I live in Mexico City and British Columbia, Canada. Victim: A Feminist Manifesto from a Fierce Survivor is my debut book.
Thank you for an inspiring feminist perspective on the systemic oppression of the patriarchy on such a spectrum of the marginalized in North America. The cyclical nature of this oppression is depressing. Your dedication to bring a voice to the marginalized encourages optimism.
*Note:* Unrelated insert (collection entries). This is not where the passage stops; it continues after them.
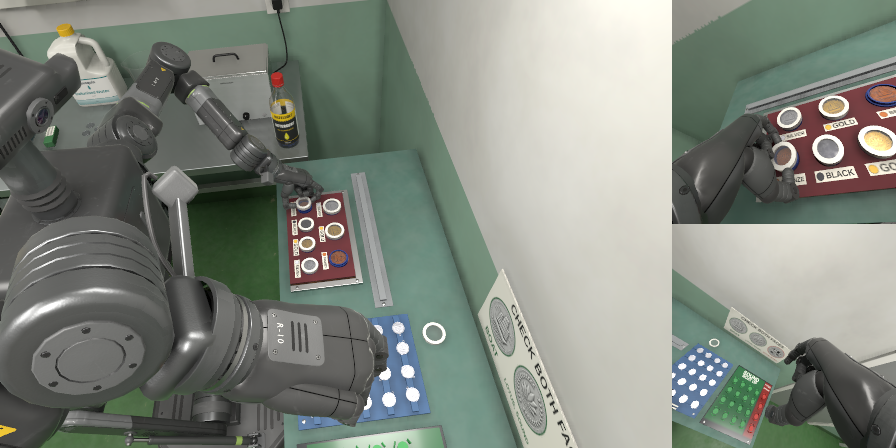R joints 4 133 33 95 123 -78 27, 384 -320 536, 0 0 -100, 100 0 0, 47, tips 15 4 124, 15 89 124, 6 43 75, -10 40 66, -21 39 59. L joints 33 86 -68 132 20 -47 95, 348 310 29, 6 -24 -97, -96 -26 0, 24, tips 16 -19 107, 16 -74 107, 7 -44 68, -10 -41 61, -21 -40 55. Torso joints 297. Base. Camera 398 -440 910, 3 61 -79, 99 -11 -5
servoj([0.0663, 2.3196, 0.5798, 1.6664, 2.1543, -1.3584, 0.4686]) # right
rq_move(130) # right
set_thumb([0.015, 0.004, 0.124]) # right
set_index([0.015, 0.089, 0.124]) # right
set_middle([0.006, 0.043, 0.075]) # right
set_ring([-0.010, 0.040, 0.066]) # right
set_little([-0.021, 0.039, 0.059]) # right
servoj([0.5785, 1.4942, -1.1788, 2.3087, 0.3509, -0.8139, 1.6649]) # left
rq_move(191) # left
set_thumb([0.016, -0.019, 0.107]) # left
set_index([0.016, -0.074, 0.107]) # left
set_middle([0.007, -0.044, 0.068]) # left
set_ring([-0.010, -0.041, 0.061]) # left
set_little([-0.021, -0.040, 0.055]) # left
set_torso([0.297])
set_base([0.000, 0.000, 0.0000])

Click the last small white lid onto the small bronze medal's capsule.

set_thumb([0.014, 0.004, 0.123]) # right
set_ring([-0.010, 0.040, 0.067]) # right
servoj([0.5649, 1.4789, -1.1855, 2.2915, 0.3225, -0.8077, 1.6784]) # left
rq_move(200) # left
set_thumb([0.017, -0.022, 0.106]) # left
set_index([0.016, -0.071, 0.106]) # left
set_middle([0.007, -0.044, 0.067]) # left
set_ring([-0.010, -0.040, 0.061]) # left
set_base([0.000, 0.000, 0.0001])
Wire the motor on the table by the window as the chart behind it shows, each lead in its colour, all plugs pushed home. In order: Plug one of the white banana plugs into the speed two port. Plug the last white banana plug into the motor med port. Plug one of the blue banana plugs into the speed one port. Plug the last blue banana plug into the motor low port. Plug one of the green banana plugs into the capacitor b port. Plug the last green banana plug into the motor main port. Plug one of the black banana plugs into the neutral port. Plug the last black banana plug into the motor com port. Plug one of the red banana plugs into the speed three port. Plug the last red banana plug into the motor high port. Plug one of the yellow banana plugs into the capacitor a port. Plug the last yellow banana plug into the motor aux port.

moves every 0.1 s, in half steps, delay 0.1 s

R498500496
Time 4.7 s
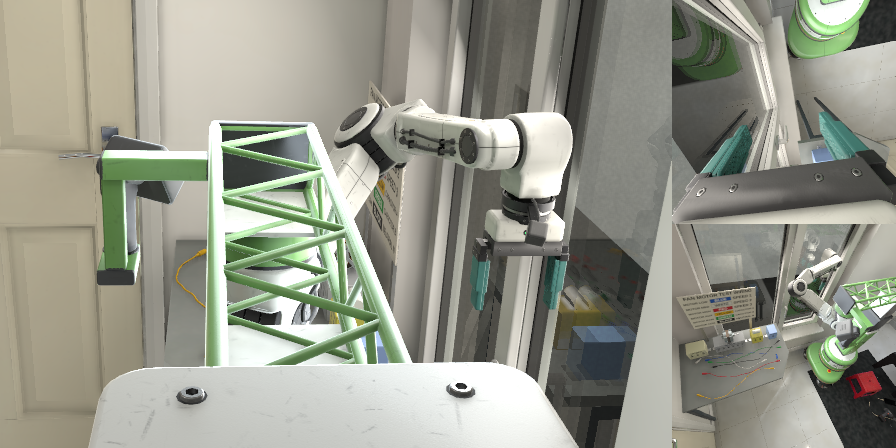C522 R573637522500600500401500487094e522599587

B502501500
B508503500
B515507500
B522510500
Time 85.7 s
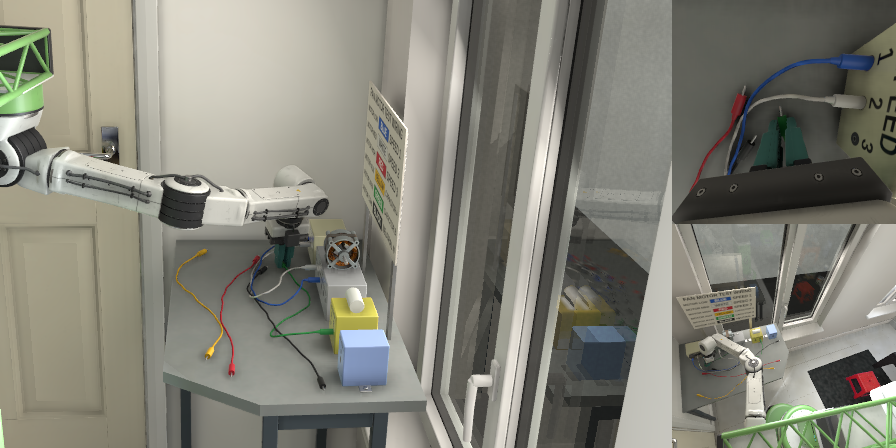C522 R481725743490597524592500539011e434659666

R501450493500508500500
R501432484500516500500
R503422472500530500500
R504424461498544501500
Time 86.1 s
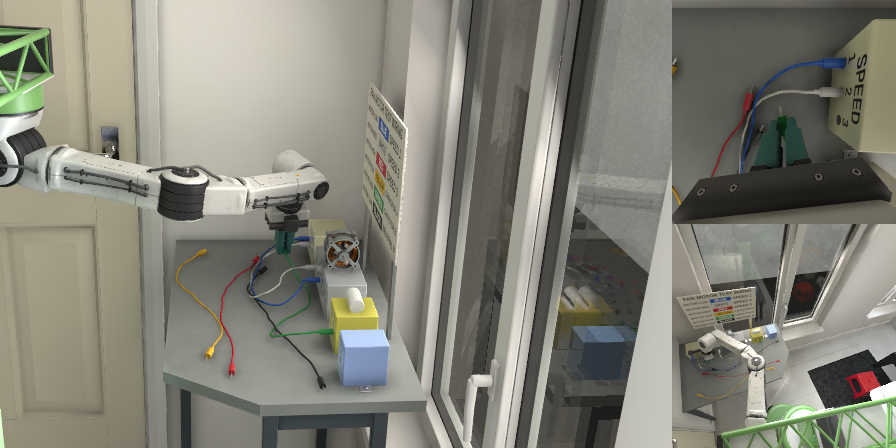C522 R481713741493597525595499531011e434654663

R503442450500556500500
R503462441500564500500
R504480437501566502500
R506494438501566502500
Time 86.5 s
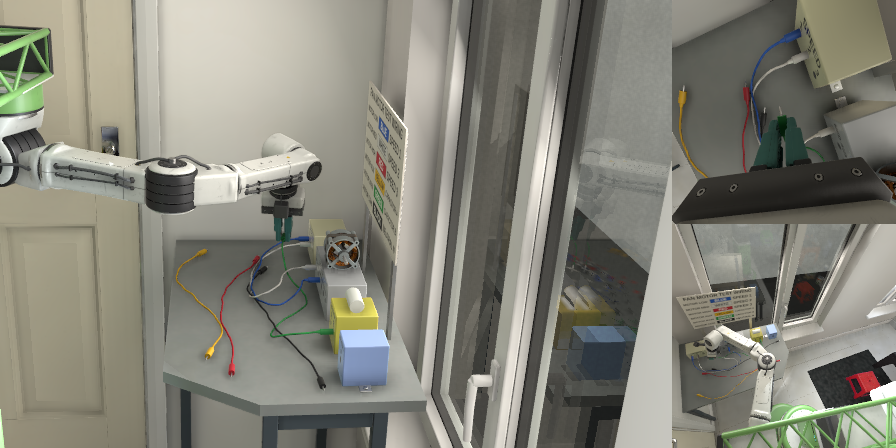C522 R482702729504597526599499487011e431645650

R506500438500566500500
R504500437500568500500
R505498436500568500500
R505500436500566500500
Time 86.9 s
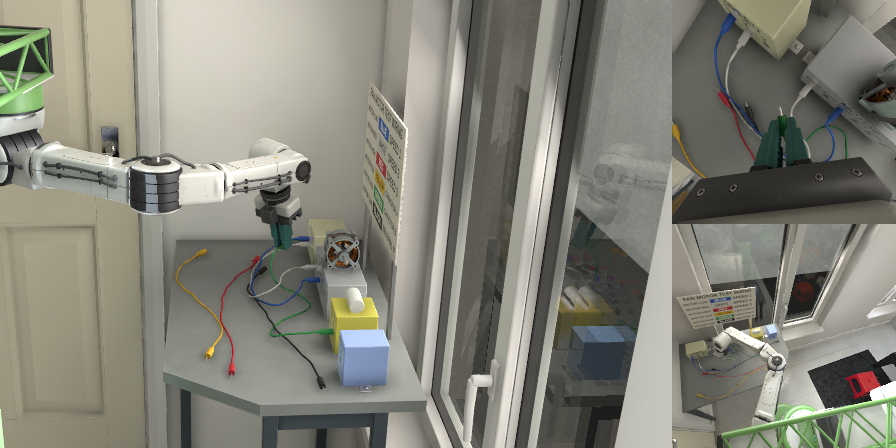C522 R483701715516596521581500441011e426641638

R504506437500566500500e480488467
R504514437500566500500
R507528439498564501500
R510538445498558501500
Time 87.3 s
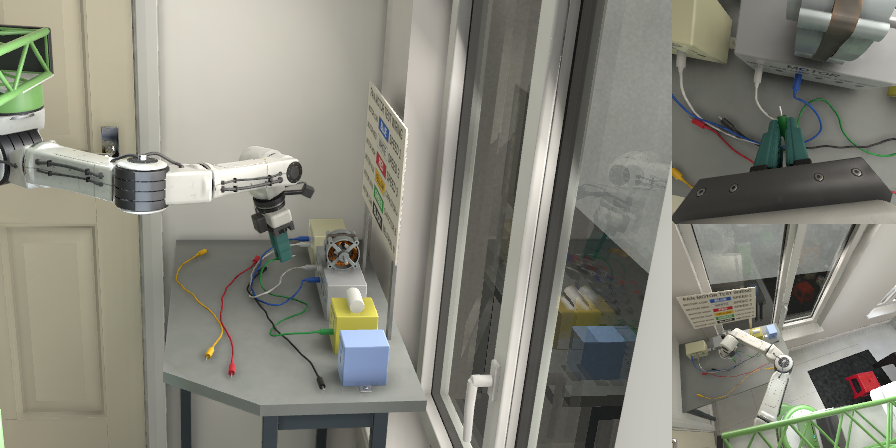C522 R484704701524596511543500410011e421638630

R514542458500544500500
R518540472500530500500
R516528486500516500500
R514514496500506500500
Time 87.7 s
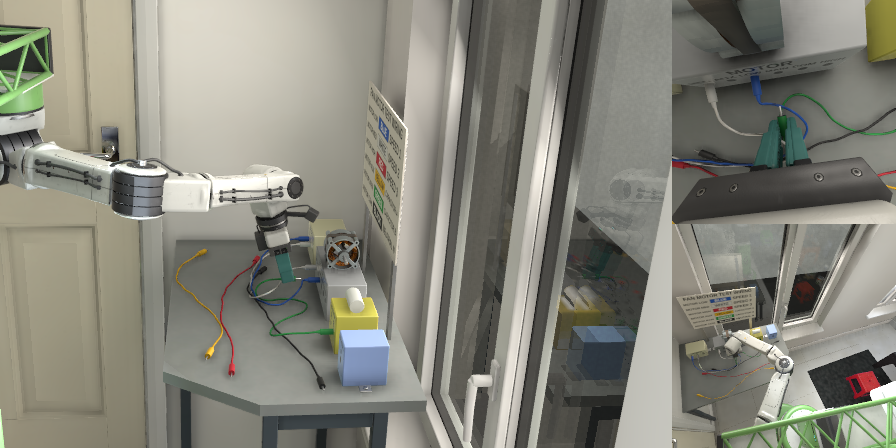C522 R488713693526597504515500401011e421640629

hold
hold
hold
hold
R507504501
Hi Skye! Thanks so much for your beautiful comment 🙂 It thrills me to hear that my life’s work of bringing voice to the marginalized encourages optimism! And of course the marginalized extending beyond the human. What is needed is an ideological revolution with the fundamental goal of breaking the bonds of individualism in Western culture, which unfortunately affects everyone and everything. It is possible because Western culture has not always been this way and many other cultures never have been. Where it is possible, there is optimism.